El artículo 2 de la ley del 6 de julio de 1960 comprendía el mecanismo para la compensación a Estados Unidos. Así fue constituido un fondo estatal especial de asignaciones para las necesidades compensatorias a base de los ingresos provenientes de la venta en Estados Unidos de azúcar cubano por encima de los tres millones previstos. El Banco Nacional de Cuba abrió una cuenta especial en dólares para pagar los bienes y empresas de personas naturales y jurídicas de Estados Unidos a razón del 2 por ciento anuales a cancelar durante 30 años.

El 22 de febrero de 1960 el gobierno cubano manifestó: “el gobierno de Cuba comparte el criterio de que las negociaciones de las cuestiones pendientes entre ambos gobiernos se efectúe en una atmósfera adecuada con estricta observancia del derecho internacional y de las respectivas leyes nacionales y dentro del espíritu de la tradicional amistad entre Estados Unidos de Norteamérica y Cuba y la solidaridad interamericana”

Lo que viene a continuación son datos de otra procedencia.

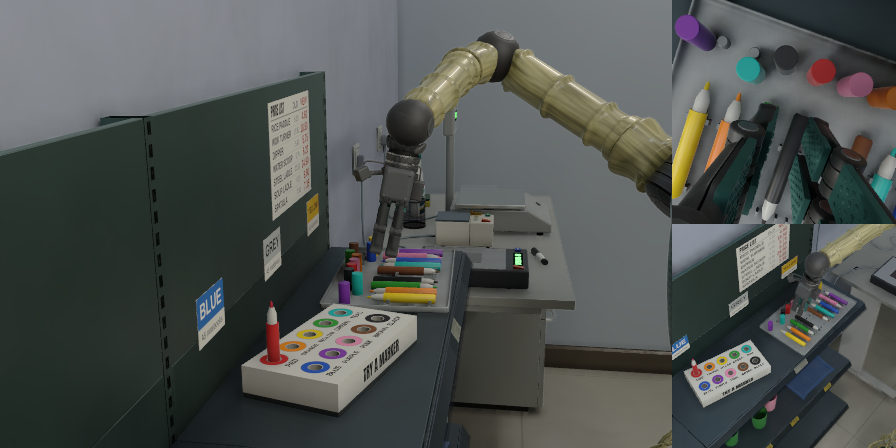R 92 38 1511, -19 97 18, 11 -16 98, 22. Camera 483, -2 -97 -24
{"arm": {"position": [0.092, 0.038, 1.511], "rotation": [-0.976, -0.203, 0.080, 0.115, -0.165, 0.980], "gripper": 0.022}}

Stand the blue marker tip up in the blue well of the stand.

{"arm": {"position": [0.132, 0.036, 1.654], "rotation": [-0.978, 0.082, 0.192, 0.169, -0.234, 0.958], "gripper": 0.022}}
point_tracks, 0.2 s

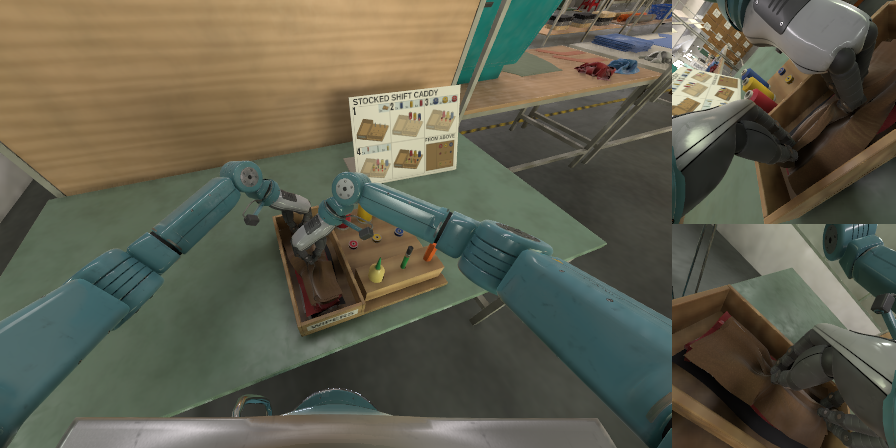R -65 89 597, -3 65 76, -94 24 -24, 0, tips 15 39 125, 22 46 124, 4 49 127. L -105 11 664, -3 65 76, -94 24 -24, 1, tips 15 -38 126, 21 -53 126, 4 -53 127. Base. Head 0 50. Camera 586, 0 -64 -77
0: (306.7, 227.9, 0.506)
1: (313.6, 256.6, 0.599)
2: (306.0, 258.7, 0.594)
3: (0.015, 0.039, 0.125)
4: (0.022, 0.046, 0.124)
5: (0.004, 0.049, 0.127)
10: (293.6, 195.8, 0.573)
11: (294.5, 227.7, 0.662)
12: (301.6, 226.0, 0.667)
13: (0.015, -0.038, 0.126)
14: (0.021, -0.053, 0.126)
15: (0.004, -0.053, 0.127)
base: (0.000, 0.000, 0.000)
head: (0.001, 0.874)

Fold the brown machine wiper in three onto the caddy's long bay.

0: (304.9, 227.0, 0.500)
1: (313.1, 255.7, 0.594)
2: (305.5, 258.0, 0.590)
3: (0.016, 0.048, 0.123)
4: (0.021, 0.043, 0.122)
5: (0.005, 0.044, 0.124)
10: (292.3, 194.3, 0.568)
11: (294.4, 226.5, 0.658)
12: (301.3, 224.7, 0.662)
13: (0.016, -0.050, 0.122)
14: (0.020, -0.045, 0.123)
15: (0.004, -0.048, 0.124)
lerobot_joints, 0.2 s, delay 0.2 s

La respuesta recibida muestra una falta total de voluntad conciliatoria:

“…el gobierno de los Estados Unidos no puede aceptar las condiciones para las negociaciones…según fue expuesto por el presidente Eisenhower el 26 de enero, el gobierno de los Estados Unidos debe permanecer libre, en el ejercicio de sus soberanía para dar los pasos que considere necesarios, totalmente consistentes con sus obligaciones internacionales en defensa de los legítimos intereses del pueblo. El gobierno de los Estados Unidos cree que estos derechos e intereses han sido adversamente afectados por los actos unilaterales de Cuba… ”

No es esa entonces la razón, pues tuvieron la oportunidad de solucionar amistosamente las diferencias y normalizar las relaciones y no la aceptaron, pues desde entonces ya contaban con varios planes para el derrocamiento de la Revolución.

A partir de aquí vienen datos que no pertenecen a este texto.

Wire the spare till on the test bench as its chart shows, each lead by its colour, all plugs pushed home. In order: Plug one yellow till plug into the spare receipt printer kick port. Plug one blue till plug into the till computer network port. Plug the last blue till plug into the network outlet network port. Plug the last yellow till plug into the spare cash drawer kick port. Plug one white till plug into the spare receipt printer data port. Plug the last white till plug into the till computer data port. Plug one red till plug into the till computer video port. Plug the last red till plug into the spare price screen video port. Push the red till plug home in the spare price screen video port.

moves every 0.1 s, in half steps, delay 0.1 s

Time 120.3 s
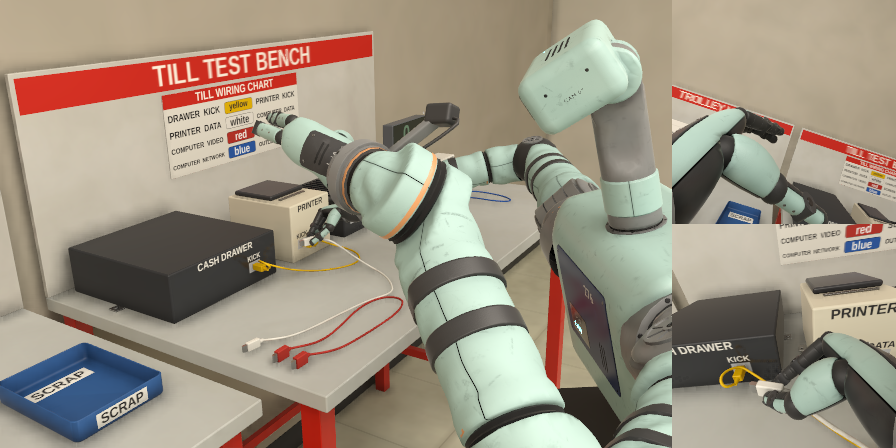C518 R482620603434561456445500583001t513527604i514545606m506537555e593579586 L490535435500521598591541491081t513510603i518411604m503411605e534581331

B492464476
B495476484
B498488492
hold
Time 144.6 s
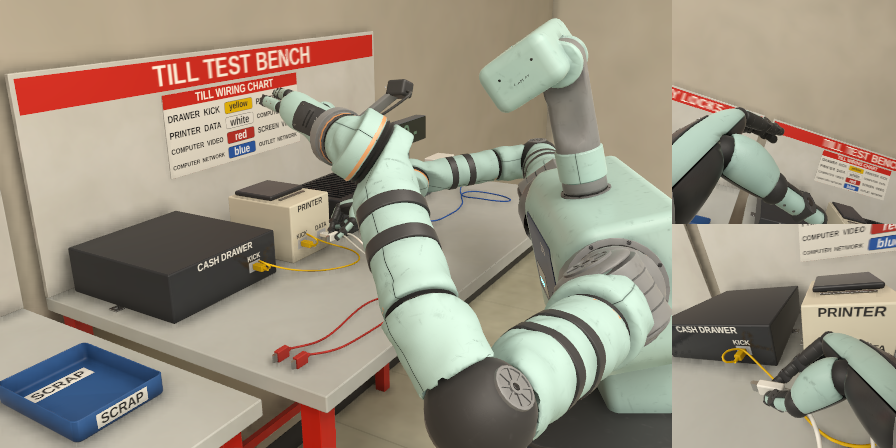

Mucha más información sobre este tema se puede encontrar en el libro que aborda el diferendo Cuba-Estados Unidos.

Si existe alguna lista donde aparezca el nombre de las personas que están a favor de la libre circulación de los cubanos y que puedan viajar a dónde quieran, me anotan a mí en ella. Los invito a ustedes que se sumen a nuestra lista, respaldada por millones de cubanos que piden que no se aplique con Cuba una política de doble rasero y que se nos permita tomar nuestras propias decisiones, sin presiones externas.